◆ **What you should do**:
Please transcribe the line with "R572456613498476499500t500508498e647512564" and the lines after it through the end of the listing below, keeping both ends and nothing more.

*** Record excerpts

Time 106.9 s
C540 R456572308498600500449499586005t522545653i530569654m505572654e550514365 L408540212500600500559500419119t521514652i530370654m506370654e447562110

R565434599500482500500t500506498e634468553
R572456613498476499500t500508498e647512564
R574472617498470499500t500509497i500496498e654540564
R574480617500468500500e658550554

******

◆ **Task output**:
R572456613498476499500t500508498e647512564
R574472617498470499500t500509497i500496498e654540564
R574480617500468500500e658550554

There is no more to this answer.